In the Python virtual environment, I work as follows:
It can be seen that the performance of OpenPose decreases as the inference size increases.


(python) spypiggy@XavierNX:~/src/openpose/build/examples/tutorial_api_python$ python3 video_openpose.py --video='../../../examples/media/video.avi' --res='160x128'
....
....
captured fps[3.666109] net_fps[3.869309]
captured fps[3.616160] net_fps[3.809790]
captured fps[3.650942] net_fps[3.851781]
captured fps[3.646393] net_fps[3.845392]
Frame read End
==== Summary ====
Inference Size : 160x128
avg fps[3.567190] avg net_fps[3.790678]


(python) spypiggy@XavierNX:~/src/openpose/build/examples/tutorial_api_python$ python3 video_openpose.py --video='../../../examples/media/video.avi' --res='320x256'
....
....
captured fps[3.139003] net_fps[3.349005]
captured fps[3.115451] net_fps[3.318620]
captured fps[3.142029] net_fps[3.355768]
Frame read End
==== Summary ====
Inference Size : 320x256
avg fps[3.097217] avg net_fps[3.306334]

(python) spypiggy@XavierNX:~/src/openpose/build/examples/tutorial_api_python$ python3 video_openpose.py --video='../../../examples/media/video.avi' --res='640x480'
....
....
captured fps[1.524550] net_fps[1.592164]
captured fps[1.523916] net_fps[1.598005]
captured fps[1.529618] net_fps[1.599179]
Frame read End
==== Summary ====
Inference Size : 640x480
avg fps[1.514937] avg net_fps[1.590585]

And the following figure is the frame extracted from the /tmp/output.mp4 file left by video_openpose.py.

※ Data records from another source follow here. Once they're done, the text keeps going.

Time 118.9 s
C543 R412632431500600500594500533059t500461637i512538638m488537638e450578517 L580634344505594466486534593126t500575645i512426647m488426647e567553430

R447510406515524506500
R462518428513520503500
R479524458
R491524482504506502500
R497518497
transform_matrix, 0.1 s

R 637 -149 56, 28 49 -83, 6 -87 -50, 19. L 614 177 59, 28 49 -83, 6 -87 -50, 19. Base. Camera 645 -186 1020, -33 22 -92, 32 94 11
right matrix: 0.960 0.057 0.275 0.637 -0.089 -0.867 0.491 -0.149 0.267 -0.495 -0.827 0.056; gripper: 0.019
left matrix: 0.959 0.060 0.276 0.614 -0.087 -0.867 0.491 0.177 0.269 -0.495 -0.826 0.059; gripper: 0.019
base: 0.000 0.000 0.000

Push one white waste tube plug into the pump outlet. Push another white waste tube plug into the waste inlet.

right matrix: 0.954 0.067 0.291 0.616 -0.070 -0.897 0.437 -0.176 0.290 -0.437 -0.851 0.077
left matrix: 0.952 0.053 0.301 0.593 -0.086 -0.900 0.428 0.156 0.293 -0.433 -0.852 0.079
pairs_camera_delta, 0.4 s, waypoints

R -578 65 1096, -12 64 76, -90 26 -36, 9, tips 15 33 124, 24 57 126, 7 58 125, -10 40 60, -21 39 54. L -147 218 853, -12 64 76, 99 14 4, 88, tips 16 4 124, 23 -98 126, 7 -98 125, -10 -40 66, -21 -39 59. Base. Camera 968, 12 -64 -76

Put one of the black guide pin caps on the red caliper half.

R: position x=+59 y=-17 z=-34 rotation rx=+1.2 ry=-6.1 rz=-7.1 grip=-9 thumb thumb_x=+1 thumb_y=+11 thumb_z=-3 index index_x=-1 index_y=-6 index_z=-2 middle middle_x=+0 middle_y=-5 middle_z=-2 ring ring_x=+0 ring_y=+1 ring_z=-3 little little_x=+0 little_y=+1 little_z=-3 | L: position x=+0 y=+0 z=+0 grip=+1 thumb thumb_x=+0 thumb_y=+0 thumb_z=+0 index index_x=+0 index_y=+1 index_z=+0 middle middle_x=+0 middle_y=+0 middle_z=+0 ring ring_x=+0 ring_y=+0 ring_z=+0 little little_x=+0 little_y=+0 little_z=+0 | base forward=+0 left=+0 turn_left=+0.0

</tmp/output.mp4 using 640x480 inference size >

Tips: There are many Python example files in the /home/spypiggy/src/openpose/build/examples/tutorial_api_python directory, including faces, hands, and heat pipes.

How to interpret Keypoints recognized by OpenPose is explained at https://spyjetson.blogspot.com/2019/10/jetsonnano-human-pose-estimation-using.html.

Wrapping up

OpenPose is a highly accurate KeyPoint Detection framework and can be installed on various platforms where Caffe can be installed.
I previously tested OpenPose on the Jetson Nano, and the FPS value was lower than 1. In spite of its high accuracy,  it is difficult to apply because the processing speed is too low.
If you adjust the inference size properly, you can achieve about 4 FPS in OpenPose on the Xavier NX

The biggest problem is that it doesn't compile in JetPack 4.4 Production release. Currently, it is only possible to build properly in JetPack 4.4 DP version.